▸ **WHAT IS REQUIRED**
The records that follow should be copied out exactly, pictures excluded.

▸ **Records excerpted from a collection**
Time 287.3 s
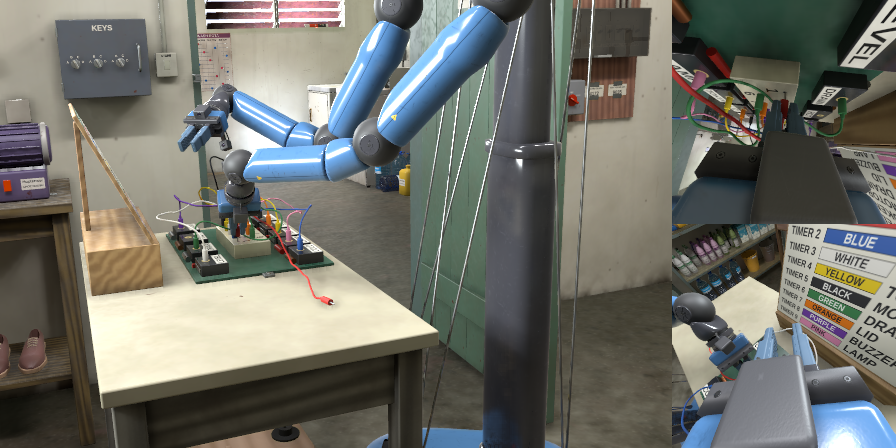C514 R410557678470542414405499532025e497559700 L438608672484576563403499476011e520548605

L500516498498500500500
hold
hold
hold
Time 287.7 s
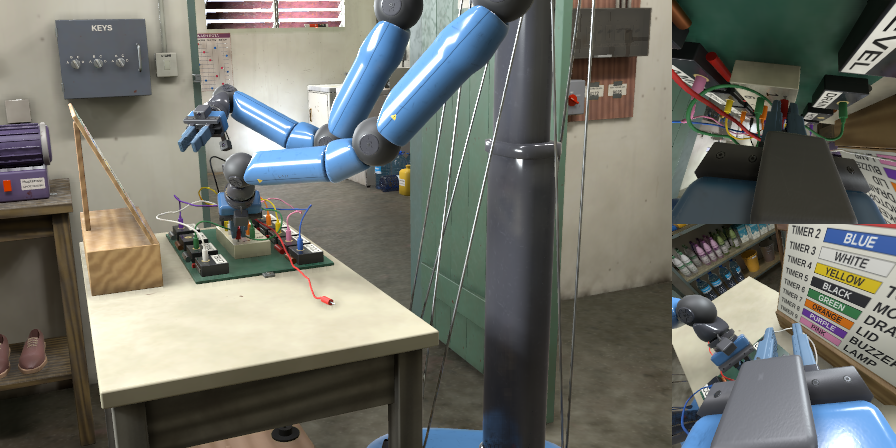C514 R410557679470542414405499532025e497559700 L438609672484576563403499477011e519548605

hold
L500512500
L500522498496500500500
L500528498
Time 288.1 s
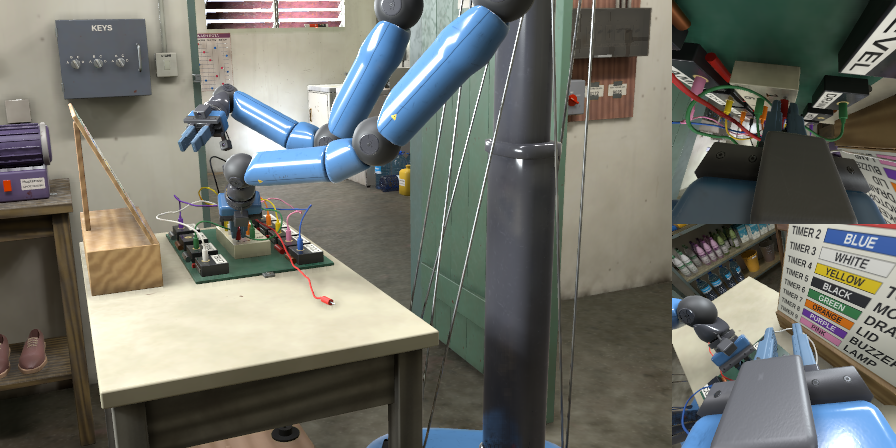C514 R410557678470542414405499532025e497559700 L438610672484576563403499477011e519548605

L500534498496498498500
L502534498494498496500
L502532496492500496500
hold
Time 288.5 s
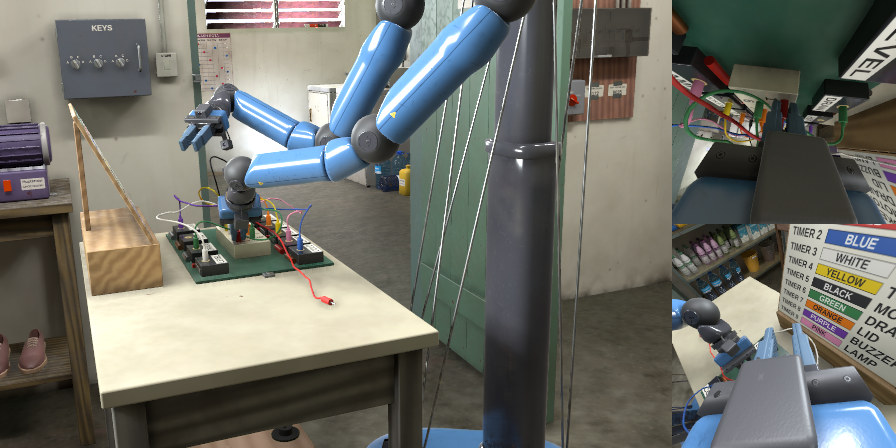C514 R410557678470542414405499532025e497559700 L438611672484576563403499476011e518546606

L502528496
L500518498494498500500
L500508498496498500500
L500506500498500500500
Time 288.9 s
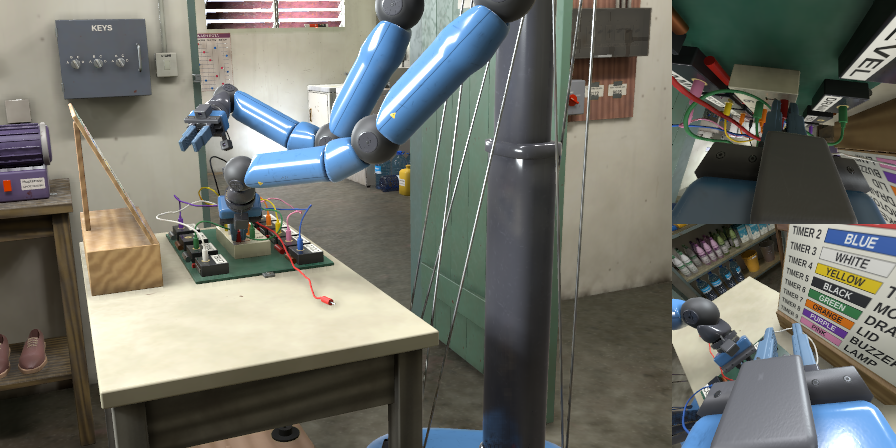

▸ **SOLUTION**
Time 287.3 s
C514 R410557678470542414405499532025e497559700 L438608672484576563403499476011e520548605

L500516498498500500500
hold
hold
hold
Time 287.7 s
C514 R410557679470542414405499532025e497559700 L438609672484576563403499477011e519548605

hold
L500512500
L500522498496500500500
L500528498
Time 288.1 s
C514 R410557678470542414405499532025e497559700 L438610672484576563403499477011e519548605

L500534498496498498500
L502534498494498496500
L502532496492500496500
hold
Time 288.5 s
C514 R410557678470542414405499532025e497559700 L438611672484576563403499476011e518546606

L502528496
L500518498494498500500
L500508498496498500500
L500506500498500500500
Time 288.9 s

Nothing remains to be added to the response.